The Nature of Modernist Poetry and the Aims of the Movement
The poetry of the Movement aims at stark realism; it is rational, . empirical, and argumentative; it employs traditional syntax, using ordinary diction; and it is most often colloquial in style. The symbolist or Yeatsian poetry, on the other hand, aims at transcendental effects; it employs symbols which tend to make it difficult to understand; it is most often vague in its meaning and it therefore mystifies the reader; it is highly allusive; it is very learned and demands from the reader a high degree of intelligence and vast knowledge; it generally tends to obscurity. The poetry of the Movement seeks to establish a direct relationship between the poet and his audience; and that is why it deals with ordinary and common themes in an ordinary and plain style. The symbolist or modernist poetry, on the other hand, appeals to the elite among the intelligentsia, thus losing touch with the common people. And it so happens that most of Larkin’s poems represent the aims of the Movement, and that some of his poems represent the symbolist or the modernist mode of writing. Both sides can claim him for their own; and this is the reason why his work may be regarded as representing the Movement’s poetic scene as one of the temperate zone.

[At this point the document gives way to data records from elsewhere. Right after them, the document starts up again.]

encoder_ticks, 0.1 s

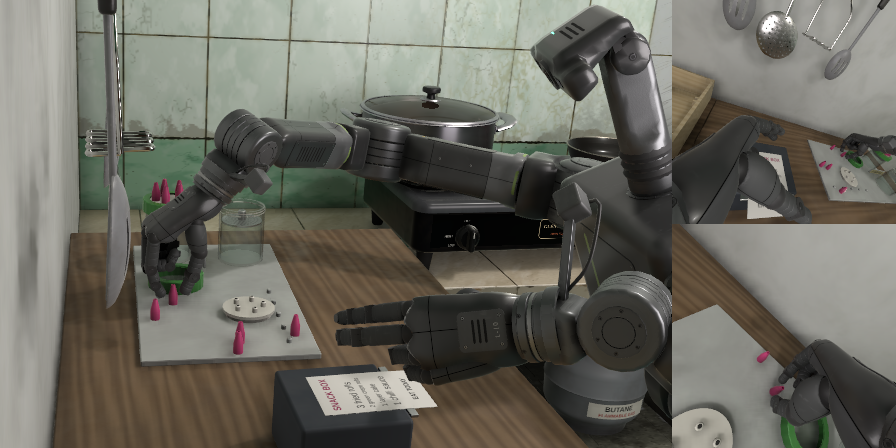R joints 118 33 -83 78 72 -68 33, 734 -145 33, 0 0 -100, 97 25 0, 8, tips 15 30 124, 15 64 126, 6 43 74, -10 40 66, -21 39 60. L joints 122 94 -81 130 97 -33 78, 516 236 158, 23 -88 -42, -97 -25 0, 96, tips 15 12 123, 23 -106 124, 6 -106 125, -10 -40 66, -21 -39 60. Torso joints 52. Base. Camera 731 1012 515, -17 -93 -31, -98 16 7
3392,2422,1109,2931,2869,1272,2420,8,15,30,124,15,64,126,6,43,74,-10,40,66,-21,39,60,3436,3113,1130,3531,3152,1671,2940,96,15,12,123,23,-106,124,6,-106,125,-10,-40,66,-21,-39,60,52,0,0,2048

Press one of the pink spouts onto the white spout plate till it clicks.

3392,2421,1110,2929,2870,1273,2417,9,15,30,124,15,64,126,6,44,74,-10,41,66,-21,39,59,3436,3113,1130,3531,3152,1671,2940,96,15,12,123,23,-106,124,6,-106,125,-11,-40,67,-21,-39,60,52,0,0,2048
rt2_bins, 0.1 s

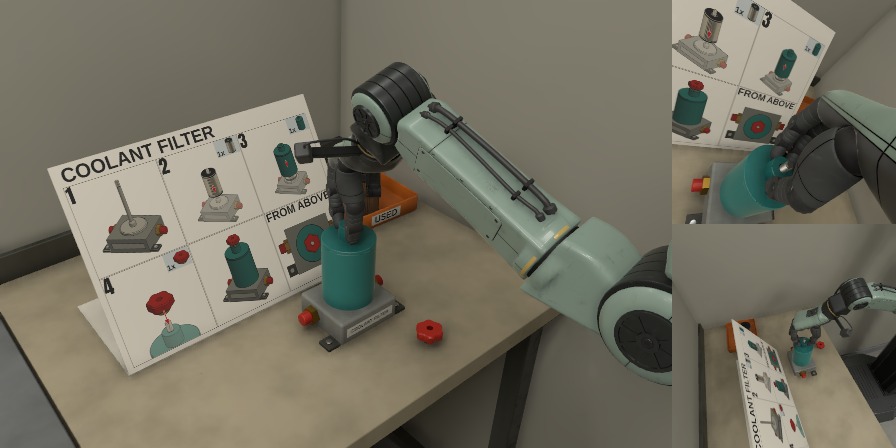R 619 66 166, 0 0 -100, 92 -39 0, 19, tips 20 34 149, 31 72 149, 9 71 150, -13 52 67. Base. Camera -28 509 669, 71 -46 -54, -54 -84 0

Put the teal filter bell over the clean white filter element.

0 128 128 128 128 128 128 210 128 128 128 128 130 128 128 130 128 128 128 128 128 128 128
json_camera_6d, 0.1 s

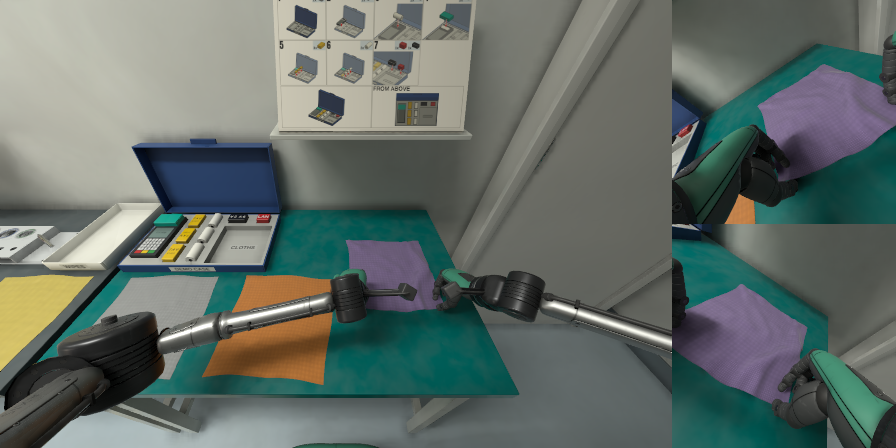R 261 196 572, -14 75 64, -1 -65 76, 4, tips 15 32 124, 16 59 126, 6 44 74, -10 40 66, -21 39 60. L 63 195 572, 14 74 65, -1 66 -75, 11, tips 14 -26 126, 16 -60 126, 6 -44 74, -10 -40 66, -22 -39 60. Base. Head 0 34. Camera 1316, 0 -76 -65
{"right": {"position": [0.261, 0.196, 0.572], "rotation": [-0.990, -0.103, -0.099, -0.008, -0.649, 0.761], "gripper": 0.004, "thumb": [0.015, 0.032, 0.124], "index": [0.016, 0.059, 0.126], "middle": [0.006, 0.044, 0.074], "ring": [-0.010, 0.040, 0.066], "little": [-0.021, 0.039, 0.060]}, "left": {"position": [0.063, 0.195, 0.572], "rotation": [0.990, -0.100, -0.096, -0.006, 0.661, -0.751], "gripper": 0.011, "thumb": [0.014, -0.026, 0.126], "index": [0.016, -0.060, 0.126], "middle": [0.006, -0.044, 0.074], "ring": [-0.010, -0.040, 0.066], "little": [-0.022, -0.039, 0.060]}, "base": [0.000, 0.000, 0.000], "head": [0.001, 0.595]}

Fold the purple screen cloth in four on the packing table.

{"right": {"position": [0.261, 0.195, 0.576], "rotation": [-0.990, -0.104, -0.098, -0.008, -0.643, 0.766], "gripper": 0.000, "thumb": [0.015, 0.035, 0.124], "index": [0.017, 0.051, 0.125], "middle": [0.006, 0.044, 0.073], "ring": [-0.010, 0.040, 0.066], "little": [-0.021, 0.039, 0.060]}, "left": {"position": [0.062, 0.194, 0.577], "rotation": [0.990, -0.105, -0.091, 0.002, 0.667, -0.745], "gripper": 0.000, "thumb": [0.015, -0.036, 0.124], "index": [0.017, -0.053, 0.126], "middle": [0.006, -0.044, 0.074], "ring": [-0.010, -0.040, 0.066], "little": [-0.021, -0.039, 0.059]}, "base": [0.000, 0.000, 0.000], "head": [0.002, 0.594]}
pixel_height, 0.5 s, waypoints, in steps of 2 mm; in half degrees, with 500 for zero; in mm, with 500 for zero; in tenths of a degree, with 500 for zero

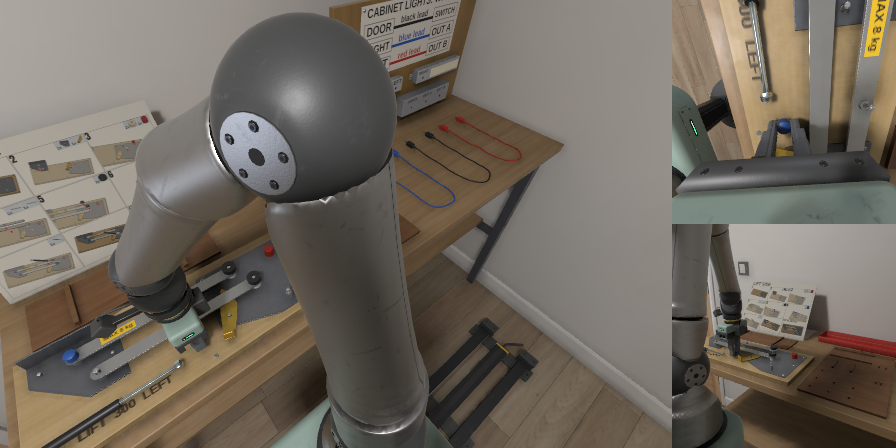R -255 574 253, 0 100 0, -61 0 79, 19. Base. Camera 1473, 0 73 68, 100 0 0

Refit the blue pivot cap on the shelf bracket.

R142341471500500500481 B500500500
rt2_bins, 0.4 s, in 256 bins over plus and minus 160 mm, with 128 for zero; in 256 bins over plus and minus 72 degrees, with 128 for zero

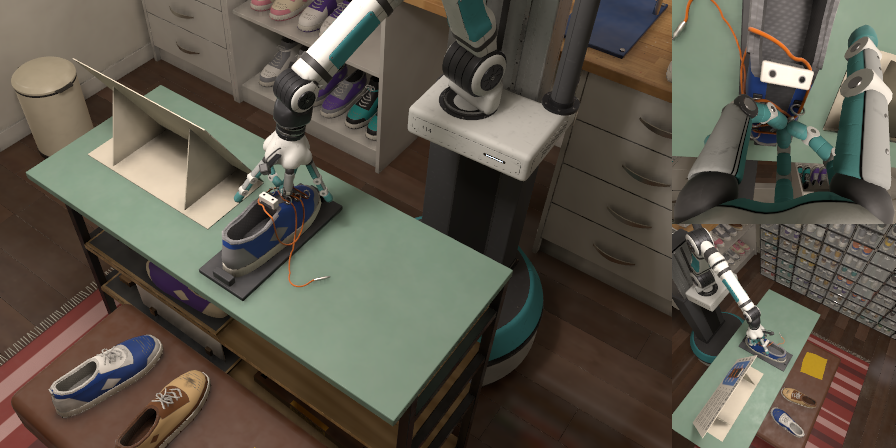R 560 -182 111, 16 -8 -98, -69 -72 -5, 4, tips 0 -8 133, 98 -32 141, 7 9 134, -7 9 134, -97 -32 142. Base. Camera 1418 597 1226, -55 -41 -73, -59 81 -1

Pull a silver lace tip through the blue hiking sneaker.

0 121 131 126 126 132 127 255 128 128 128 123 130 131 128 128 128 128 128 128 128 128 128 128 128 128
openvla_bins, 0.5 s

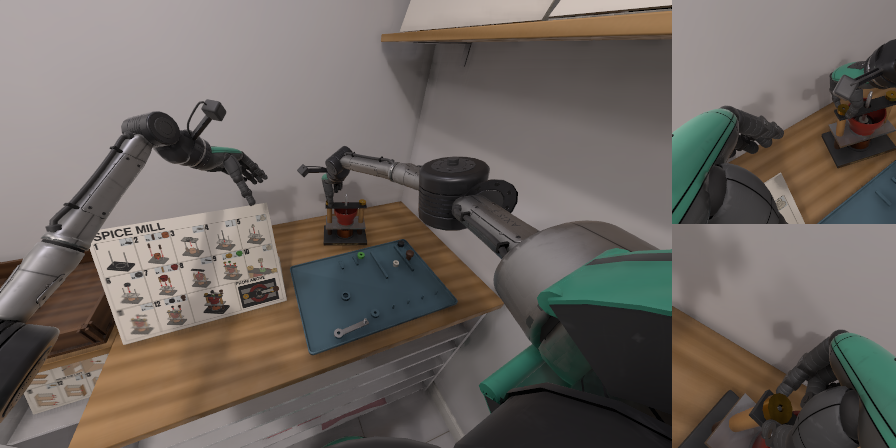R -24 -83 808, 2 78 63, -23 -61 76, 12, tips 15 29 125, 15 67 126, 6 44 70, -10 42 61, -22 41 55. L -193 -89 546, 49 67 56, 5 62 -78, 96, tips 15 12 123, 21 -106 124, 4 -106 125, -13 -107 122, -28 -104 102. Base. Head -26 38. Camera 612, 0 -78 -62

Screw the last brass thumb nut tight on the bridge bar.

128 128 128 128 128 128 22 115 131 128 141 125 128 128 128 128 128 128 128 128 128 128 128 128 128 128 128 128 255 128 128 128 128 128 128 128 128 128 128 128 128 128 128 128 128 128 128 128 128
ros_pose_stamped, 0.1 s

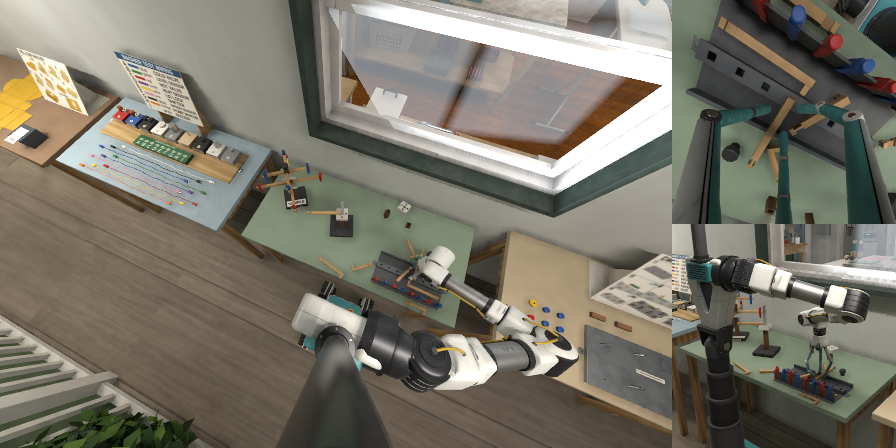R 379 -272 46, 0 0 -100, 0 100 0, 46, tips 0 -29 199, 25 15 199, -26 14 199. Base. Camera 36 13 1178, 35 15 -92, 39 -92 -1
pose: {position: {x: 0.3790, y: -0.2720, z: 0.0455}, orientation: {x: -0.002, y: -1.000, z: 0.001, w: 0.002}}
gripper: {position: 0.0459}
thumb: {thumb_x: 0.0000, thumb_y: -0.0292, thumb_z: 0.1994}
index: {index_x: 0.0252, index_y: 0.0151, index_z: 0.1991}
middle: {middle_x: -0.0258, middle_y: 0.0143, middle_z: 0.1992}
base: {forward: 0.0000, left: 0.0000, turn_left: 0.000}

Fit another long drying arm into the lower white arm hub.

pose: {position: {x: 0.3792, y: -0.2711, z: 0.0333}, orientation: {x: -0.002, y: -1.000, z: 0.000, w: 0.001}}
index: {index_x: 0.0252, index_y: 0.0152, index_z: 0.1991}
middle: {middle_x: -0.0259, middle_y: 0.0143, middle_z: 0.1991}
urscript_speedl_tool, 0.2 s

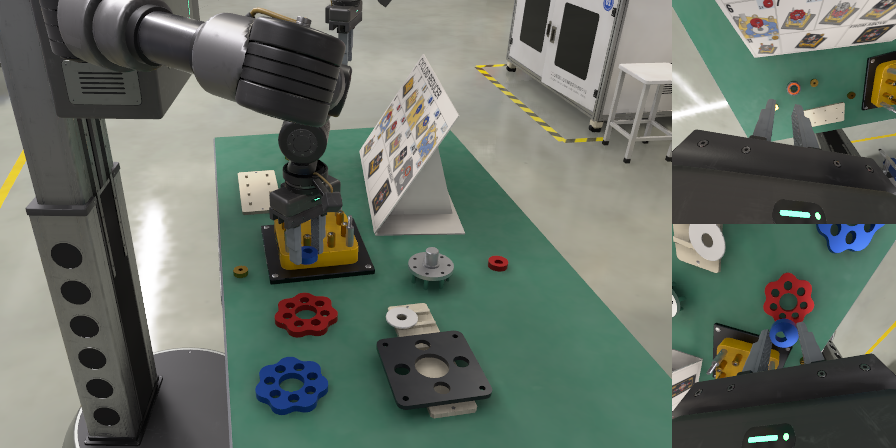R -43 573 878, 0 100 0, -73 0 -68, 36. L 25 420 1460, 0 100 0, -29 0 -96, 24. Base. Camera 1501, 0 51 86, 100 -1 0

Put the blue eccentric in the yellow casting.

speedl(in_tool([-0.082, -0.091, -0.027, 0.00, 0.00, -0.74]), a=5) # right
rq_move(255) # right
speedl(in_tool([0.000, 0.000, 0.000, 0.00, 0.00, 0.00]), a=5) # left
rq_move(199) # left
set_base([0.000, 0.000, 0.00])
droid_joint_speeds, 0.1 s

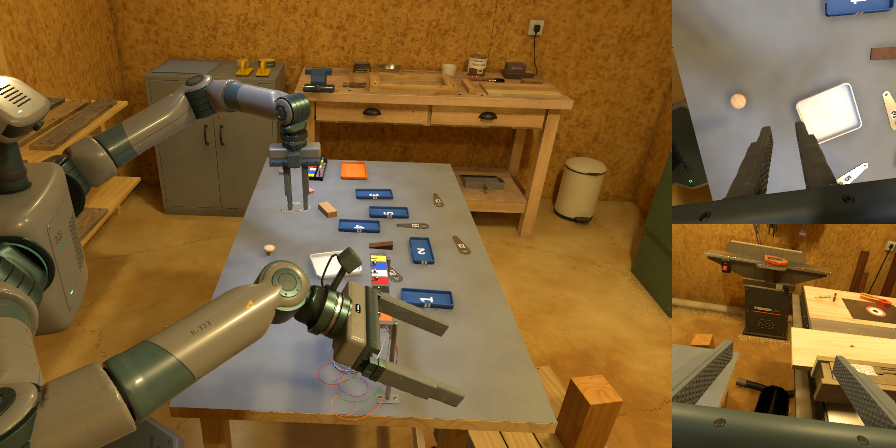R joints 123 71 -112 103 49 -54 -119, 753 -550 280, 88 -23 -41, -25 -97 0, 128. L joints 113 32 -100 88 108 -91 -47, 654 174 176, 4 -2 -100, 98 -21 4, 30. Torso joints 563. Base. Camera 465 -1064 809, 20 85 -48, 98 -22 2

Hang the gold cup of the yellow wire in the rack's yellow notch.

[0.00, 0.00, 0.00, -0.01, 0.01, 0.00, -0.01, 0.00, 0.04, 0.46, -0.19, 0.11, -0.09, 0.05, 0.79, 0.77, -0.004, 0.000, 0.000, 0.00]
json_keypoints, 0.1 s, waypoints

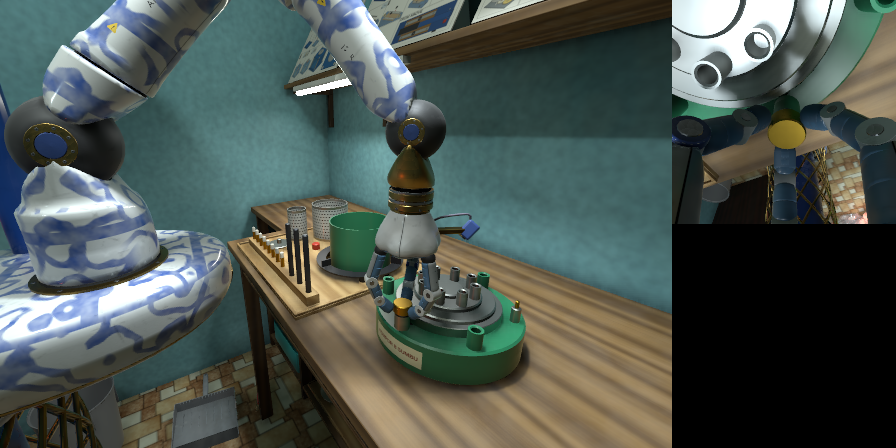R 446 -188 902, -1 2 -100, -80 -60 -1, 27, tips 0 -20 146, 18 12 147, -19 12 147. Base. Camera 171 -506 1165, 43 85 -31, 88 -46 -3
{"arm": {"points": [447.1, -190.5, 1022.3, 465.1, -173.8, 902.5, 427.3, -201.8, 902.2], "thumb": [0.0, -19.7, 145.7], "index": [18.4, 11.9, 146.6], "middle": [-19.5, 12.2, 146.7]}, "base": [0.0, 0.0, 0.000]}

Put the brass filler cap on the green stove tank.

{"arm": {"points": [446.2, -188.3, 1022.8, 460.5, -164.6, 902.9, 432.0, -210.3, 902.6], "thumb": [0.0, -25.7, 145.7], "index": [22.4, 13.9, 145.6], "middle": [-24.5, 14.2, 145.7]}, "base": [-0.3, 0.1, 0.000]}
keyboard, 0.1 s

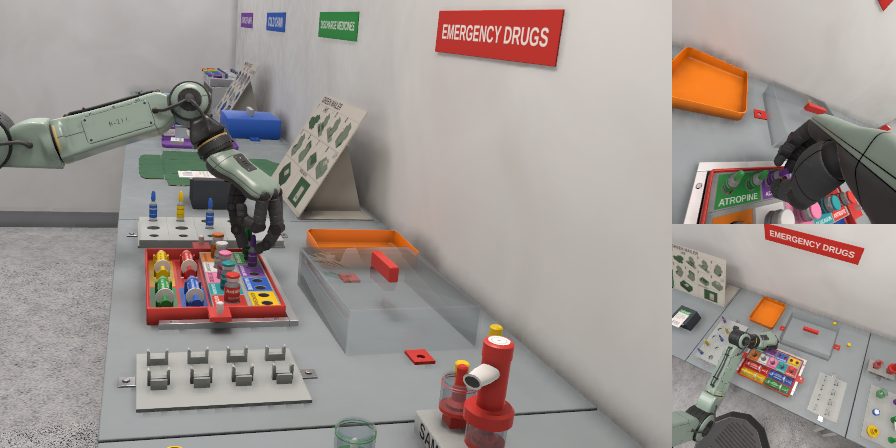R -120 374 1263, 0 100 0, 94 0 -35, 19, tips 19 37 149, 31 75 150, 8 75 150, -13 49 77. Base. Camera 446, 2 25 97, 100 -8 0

At Grass, a Poem of the Movement, and Yet Having a Yeatsian Touch
The poem entitled At Grass is realistic in every detail. One of the horses is depicted as eating the grass growing on the ground, while another is depicted as moving about and then standing “anonymous” once again. This poem then contains a picture of how these race-horses were at one time the cynosure of all eyes, and how they won the races, thus bringing honour to themselves and financial gain to those spectators who had staked their money on the hopefuls. Then follows a picture in which these retired racehorses either stand at ease, or gallop at will without any spectators locking at them through their magnifying glasses (or binoculars). They are now all waiting for the groom and the groom’s boy to come in the evening with bridles in their hands. Here is, then, a poem in which the imagery is clear-cut and corresponds to the actualities of the past and the present. We are not expected here to read between the lines. There is nothing here to mystify us; nothing vague, and certainly nothing obscure in the poem which is written in regular stanzas of six lines each and which makes use of rhyme. It is a poem written in the traditional mode. And yet there may be a symbolic meaning behind the poem. Symbolically speaking, the poem depicts the glorious achievements of a man in his past life and the ordinary, prosaic life which he is leading now in his old age which would soon be followed by the groom, namely death. Thus Larkin might have endowed even this realistic and traditional poem with a symbolic meaning which links it with the Yeatsian mode.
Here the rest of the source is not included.